而且看看目前他的這種自由度來說,在喬府也算不上被重視,否則那位小喬大人怎麼能輕而易舉讓他離開?
可是,將心比心,自己曾經受過漂泊的苦,嘗過安定不來的恐慌,又怎麼能夠再看到這個弱女子的時候狠得下心的?
她小心問道:“你是覺得,你這個侄兒,是鬼迷心竅了?”
“若是鬼就好了,女鬼一隻,沒錢就用黑狗血,有錢就請個道士做法,不怕驅不了......”
“......”許粥粥給這句話噎住,半晌才瞥他,“有你這樣說話的麼?”
這句得到簫棗棗的反駁:“有他這樣不著調的麼?正事不做,在這裡兒女情長......我都不想說後面四個字,他算個屁英雄,狗熊都不如!”

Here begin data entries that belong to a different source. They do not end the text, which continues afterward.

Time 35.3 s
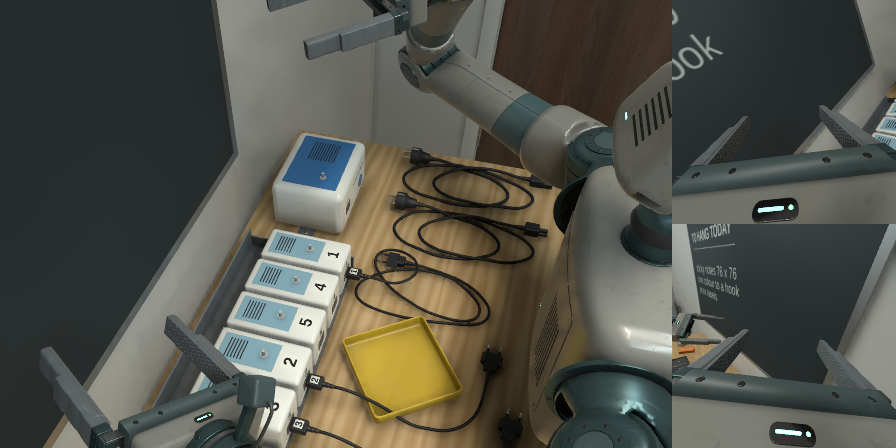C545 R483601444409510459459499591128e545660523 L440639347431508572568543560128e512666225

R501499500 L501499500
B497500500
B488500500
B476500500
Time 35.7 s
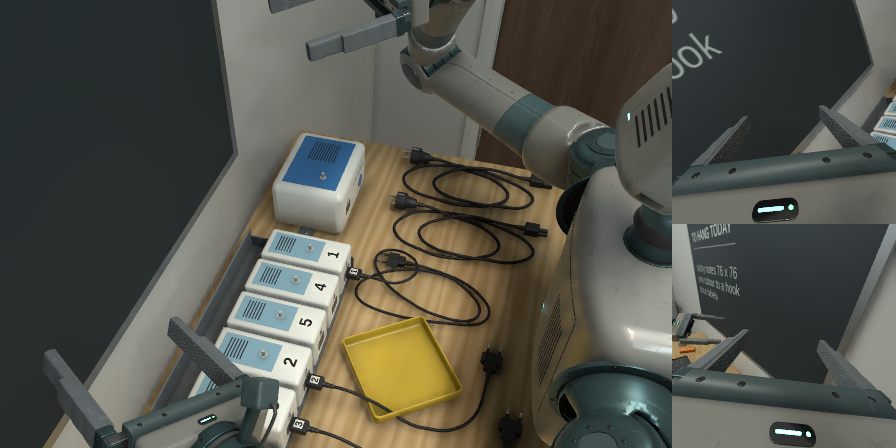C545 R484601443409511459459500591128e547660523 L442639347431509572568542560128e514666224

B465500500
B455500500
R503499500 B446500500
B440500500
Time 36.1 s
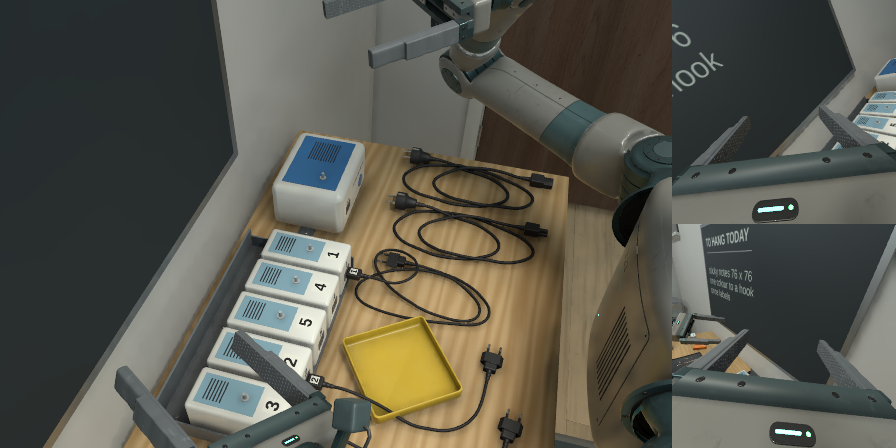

簫棗棗恨恨,然後碾碎了一粒花生衣,把潔白的花生丟進了嘴裡,然後順嘴吐出一粒沙子。目前的花生雖然也算是零嘴之一,可是他們並沒有發明出來太多花生的做法,什麼椒鹽五香什麼的並沒有,只是單純的翻炒或者白水煮,這家小店的花生就是炒的,應該是先把洗乾淨的沙子放在加熱的陶罐裡不停地翻拌,讓沙子和塵土沸騰,再把生的花生丟進去,再翻滾一會把花生埋進滾燙的沙土中,等到沙土自然冷卻之後,用一個篩子把沙土篩去留下花生,這真土法炒花生就做好了。
還挺好吃,有一股天然的焦香,只是不太乾淨,講究點的買回去之後會再篩一遍,不講究的就直接吃,花生不算是貴,所以算是留鄉的老百姓最常見的零嘴了,也不講究乾淨不乾淨,偶爾吃進去的沙土,再吐出來就是了,自然的就像是喝茶的時候吐茶葉渣。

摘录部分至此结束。